Já a ideia de juntar peixe frito e batatas fritas é algo mais recente. A história situa essa aliança no século XIX, numa loja de batatas fritas em Londres que, querendo diversificar a oferta, passou a incluir o peixe no prato.

Convém lembrar que em Portugal também temos o nosso fish and chips. Numa tasca fundada no início de 1900, em Braga, uma cozinheira chamada Narcisa cozinhou bacalhau frito com batatas fritas, no caso às rodelas – criação que se difundiu como bacalhau à Narcisa ou bacalhau à minhota e que ainda hoje é popular nos menus de almoço. Tal como o fish and chips inglês, bacalhau à Narcisa não é nada que faça sentido, mas a culinária por vezes não faz sentido.
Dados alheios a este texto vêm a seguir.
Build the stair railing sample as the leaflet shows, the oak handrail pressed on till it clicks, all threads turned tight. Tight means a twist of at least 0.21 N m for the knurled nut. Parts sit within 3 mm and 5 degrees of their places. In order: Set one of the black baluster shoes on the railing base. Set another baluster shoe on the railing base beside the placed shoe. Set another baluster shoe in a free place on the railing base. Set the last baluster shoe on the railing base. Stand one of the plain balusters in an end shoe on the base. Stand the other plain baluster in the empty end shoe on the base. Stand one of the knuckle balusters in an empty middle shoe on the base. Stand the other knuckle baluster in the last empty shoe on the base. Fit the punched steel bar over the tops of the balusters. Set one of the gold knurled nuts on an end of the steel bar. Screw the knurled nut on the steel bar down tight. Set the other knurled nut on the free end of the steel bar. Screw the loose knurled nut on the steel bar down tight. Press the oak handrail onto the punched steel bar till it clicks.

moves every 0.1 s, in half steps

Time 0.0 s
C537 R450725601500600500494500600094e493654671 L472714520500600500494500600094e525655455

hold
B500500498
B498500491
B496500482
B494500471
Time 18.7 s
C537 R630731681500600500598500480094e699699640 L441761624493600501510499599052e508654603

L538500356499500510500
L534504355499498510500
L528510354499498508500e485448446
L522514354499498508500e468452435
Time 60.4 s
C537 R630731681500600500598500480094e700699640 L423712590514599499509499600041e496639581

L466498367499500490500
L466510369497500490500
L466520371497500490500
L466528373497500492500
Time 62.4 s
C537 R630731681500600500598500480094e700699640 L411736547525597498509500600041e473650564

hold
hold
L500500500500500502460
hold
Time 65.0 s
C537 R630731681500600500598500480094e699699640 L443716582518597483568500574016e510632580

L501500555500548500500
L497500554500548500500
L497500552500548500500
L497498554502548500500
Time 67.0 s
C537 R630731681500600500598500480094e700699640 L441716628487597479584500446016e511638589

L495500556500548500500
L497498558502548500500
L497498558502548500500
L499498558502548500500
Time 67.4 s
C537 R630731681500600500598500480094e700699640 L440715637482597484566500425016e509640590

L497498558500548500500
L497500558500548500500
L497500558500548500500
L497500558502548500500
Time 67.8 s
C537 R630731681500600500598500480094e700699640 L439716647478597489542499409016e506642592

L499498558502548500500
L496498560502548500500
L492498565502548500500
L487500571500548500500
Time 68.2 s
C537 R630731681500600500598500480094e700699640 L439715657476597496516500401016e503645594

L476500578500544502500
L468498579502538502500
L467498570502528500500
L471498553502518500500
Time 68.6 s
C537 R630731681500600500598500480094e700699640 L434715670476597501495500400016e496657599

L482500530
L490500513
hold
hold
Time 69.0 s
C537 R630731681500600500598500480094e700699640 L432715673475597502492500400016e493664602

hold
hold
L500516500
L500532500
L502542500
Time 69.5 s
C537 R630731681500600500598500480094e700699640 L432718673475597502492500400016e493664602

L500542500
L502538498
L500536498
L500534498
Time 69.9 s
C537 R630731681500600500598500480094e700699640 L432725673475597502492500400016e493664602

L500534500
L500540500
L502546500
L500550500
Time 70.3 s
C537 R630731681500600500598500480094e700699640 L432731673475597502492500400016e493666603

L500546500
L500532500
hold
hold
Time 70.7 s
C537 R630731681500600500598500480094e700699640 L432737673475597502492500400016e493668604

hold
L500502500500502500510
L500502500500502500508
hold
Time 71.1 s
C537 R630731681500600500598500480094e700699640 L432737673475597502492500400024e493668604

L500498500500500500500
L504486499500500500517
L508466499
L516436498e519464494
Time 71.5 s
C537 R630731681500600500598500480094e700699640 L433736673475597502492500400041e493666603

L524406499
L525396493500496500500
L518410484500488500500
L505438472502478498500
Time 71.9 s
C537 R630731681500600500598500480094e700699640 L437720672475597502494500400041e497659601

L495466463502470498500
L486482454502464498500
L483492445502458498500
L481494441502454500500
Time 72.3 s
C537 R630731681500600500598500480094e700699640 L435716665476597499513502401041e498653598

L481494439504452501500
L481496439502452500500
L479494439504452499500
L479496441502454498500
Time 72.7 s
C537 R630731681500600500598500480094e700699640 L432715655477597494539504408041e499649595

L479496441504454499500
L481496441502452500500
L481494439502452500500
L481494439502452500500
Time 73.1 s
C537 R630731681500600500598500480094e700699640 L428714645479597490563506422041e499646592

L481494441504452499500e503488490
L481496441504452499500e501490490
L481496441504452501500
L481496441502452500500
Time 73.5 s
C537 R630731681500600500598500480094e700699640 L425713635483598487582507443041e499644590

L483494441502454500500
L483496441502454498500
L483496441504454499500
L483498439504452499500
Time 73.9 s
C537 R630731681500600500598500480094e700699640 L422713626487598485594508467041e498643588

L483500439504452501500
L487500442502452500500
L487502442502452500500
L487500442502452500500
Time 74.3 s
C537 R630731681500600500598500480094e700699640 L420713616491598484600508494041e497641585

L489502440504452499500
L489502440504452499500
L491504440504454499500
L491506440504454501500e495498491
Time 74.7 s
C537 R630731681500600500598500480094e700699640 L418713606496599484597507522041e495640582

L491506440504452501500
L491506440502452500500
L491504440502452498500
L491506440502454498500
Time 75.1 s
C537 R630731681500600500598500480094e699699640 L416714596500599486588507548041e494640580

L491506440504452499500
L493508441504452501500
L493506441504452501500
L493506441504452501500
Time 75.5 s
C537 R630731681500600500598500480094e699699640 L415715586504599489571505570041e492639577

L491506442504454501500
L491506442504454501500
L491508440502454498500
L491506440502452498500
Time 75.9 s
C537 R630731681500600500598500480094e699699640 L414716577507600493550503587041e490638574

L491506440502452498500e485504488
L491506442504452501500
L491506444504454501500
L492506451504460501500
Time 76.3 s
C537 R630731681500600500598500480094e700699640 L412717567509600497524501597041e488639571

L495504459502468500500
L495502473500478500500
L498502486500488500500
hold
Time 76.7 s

Tivemos, aliás, um exemplo disso esta semana, com a apresentação ao mundo da bifana de Gordon Ramsay, na verdade uma sandes de rúcula para hipopótamos. De referir que o inefável Ramsay também tem a sua versão de fish and chips – e que não ousou dar cabo dela, praticando o polme que se tornou canónico no receituário moderno.

O polme é a coisa mais importante do fish and chips. As versões actuais, para além de farinha, usam uma capa grossa feita de cerveja, fermento e bicarbonato de sódio. O polme do Chippy cumpre o estilo e revelou-se bem feito: rijo, crocante, seco, perfeito para conservar o peixe húmido – e estava mesmo húmido. Outra boa surpresa foi provar batatas fritas com vinagre de malte, tradição britânica bizarra e gostosa.

Em síntese. O Chippy, liderado por um chef inglês, está ainda a tactear, mas não devia. O seu fish and chips é já crescido, do melhor que comi em Portugal.

*As críticas da Time Out dizem respeito a uma ou mais visitas feitas pelos críticos da revista, de forma anónima, à data de publicação em papel. Não nos responsabilizamos nem actualizamos informações relativas a alterações de chef, carta ou espaço. Foi assim que aconteceu.